Stag Party - Already Too Drunk To Think Straight
Sleuth got this from Manchester Guided Tours last week. ‘Hello all, anyone to guide a pub/walking tour 2pm-ish on Saturday afternoon 12th April? It's the stag group who originally asked if guides were willing to dress up. They've messed up on their dates, asked for 12th October when they meant 12th April.’ Dress-up. October not April. Sleuth reckons these boys have already had more than enough to drink.
Beer More Expensive Than Gold
Every seven days or so Sleuth is stopped in the street by policemen, concierges, kittens, horses, stag parties, David Gale, Deidre Barlow, Dave Mooney and all the cocktails in the Northern Quarter, and asked: "Where can we find the most expensive beer in all the city, all the world, all the universe and all the thirteen extant dimensions imagined by the insane?"
"Why," says Sleuth, "that would be Brewdog bar on Peter Street where the beer prices are so high they have to rachet up the alcohol content so you fall off your stool dead drunk after two pints.
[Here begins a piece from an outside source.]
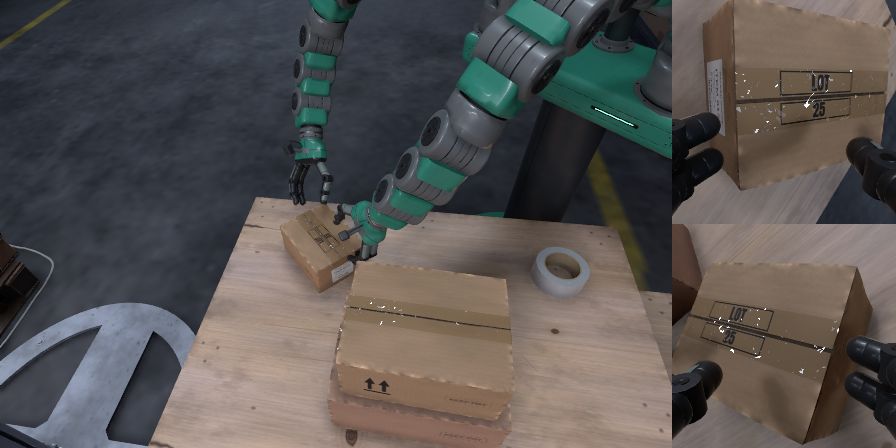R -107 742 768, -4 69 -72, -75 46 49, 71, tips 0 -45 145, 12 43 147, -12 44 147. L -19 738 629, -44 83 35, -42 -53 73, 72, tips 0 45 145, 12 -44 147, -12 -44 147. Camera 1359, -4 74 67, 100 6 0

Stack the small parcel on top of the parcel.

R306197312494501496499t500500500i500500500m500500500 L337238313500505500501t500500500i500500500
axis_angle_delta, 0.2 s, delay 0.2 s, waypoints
This avoids you losing your clothes and dignity by the third pint, and losing your house by the fifth."
And to prove this he showed the policemen, concierges, kittens, horses, stag parties, David Gale, Deidre Barlow, Dave Mooney and all the cocktails in the Northern Quarter, this shaky picture. Shaky because it was taken just prior to Sleuth falling off his stool dead drunk after the second pint.